Nova tem 14 anos (a mesma idade que eu), quase 15. Tem cabelo crespo e preto, bem aparados, pele clara (mas não muito), então fica vermelha com — muita — facilidade. Meio baixinha e pequena parece uma Barbie guerreira e (bem) mais esbelta e pequena. Ela come de tudo, e feito um hipopótamo, e nunca engorda, não sei qual é o segredo dela, mas muitas garotas sentem inveja. Nova gosta de dizer que tem o seu próprio estilo de se vestir (e se portar com as pessoas — mas essa parte ela não diz) e que pretende continuar assim ate o final. E tentar sempre não parecer como as garotas esnobes da nossa escola. Ate ela chegar e entrar, a MC era a única garota do grupo. Ou melhor, trio, pois era só ela, o Chris e o Traves. Mas a Nova não é o tipo de garota que deixa a peteca cair. Para ela o único ponto fraco que a atinge é ofender ou machucar os seus amigos ou falar mal da sua família. Nova foi adotada por um casal homossexual, que veio de lá do Brasil para viver aqui na Irlanda. E vive com eles ate hoje, assim como seus outros quatro irmãos. Alias os seus pais são muito legais e o Seu Madsson faz um nhoque de primeira. Nova é uma garota extrovertida, gosta de sair e se divertir, mas também é bem caseira.
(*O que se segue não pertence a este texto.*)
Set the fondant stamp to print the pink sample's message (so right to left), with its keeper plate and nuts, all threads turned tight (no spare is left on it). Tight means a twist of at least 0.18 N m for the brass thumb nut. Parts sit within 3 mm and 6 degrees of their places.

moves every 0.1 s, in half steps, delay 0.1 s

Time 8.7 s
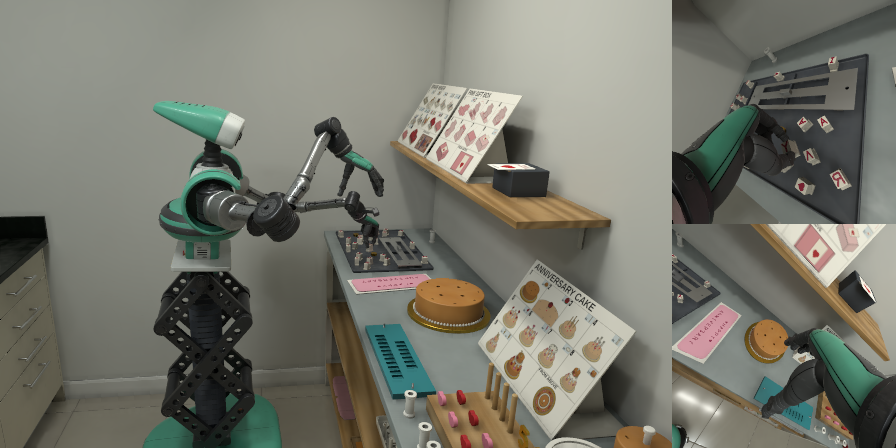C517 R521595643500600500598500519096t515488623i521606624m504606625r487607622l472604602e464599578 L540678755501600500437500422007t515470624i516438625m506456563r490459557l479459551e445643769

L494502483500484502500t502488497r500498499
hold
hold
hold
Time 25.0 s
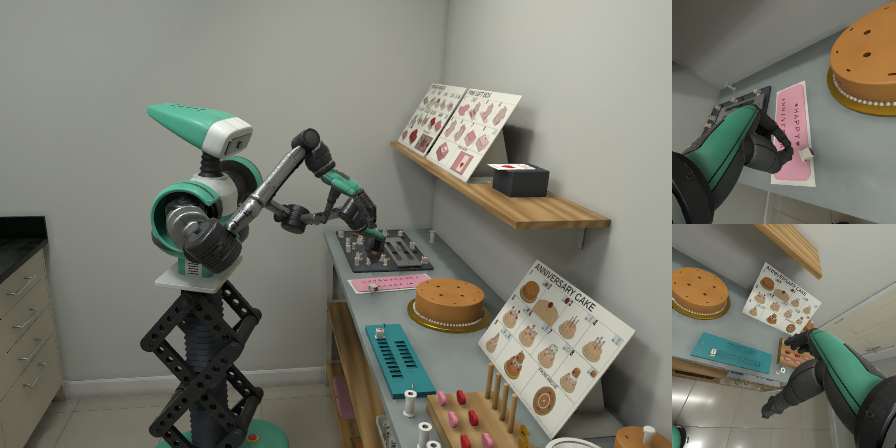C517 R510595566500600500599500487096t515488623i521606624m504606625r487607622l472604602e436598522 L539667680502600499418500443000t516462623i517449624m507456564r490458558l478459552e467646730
Um filme de terror ou de suspense em casa com os pais e os irmãos junto com os amigos e muita pipoca amanteigada, a faria muito feliz! — Se perguntássemos para ele o que é a Teoria das Supercordas ele responderia... — eu não lembro direito o que foi que a Nova falou, eu só me lembro de ter visto um sombra enorme passar e rugir. A principio eu pensei que fosse uma nuvem de chuva e por isso não dei importância para o rugido. Pois afinal, muitas nuvens provocam trovões. Não é? Bem, não foi só isso que me distraiu. E eu tive certeza ate aquele momento que após o aparecimento de Douglas seria a única coisa com que nós teríamos de nos preocupar. Mas eu estava completamente errado! Primeiro em pensar que poderíamos curtir um pouco de paz em um café qualquer no meio da cidade logo depois a escola. E por acreditar que todos os insultos e xingamentos que Rosellie, a irmã de Traves, nos fez naquele dia mais cedo seriam os últimos. Que ela se acha a mais linda, a mais bonita, tudo bem. Mas quando Rosellie apareceu com calças Anselmi salmão de couro, com
jaqueta rag & bone convencional, sapatilhas-meia com meia calça de linho (eu notei) e cabelo solto, tive apenas um pensamento: UAU!!! Ela é loura, quase ruiva, com sardinhas em cima do nariz, de pele um pouco bronzeada de sol e alta (alta mesmo), ela sabe que é bonita e usa isso para conseguir que garotos mais inteligentes façam o seu dever de casa — é o que dizem. Em algumas provas soube que ela cola, e outras ela nem fazia. Mas sempre passava no final. Agora estamos na mesma serie, e em turmas próximas. Mas tento sempre não notar que ela está lá me tirando do serio. De forma completamente surpreende ela havia nos encontrado e começou a indicar para o seu irmão sair e falar com ela. Eu não sei bem porque devo falar dela. Ela é uma garota mimada e esnobe. Que acha que está a cima de todos e que o mundo inteiro é seu. Alem de ser muito bonita e ter um cheiro muito bom, ela gosta de passar muito tempo em shoppings e lojas de roupas. E naquele mesmo dia ela tinha ido com as suas amigas, Janet, Jullia e Evy, no Victoria Square Shopping Center. Ou pelo menos foi o que eu pensei. — Traves... olha lá quem veio te visitar. — eu fiz uma cara seria, mas não pude conter a irritação que senti. Nova viu e rio da minha cara, enquanto Chris a olhava fazendo cara de não entender. — O que...? — Chris perguntou quando Traves já estava saindo pela porta. Eu não os encarei. Estava irritado de mais com Rosellie por ela ter aparecido e estragado o nosso dia. — Por que você está com eles? — ela grita erguendo as mãos e encarando Traves. Ele não responde, mas a olha com clara desaprovação no rosto. Eles ainda continuaram discutindo, por motivos que não importam, Coisas de irmãos! Ate finalmente Rosellie sair andando. Não nego que senti um certo alivio na hora que a vi partir, mas também senti culpa. Culpa por não querer ela por perto, e também por saber que ela é a irmã mais nova de Traves e a odiá-la mesmo assim. Da mesma forma que ela me odeia!, eu havia pensado. Traves entrou e não estava com cara de animado. Ele veio ate a nossa mesa rápido e pisando firme. Baixou a cabeça e entortou o tronco do nariz, o apertando com força nos olhou.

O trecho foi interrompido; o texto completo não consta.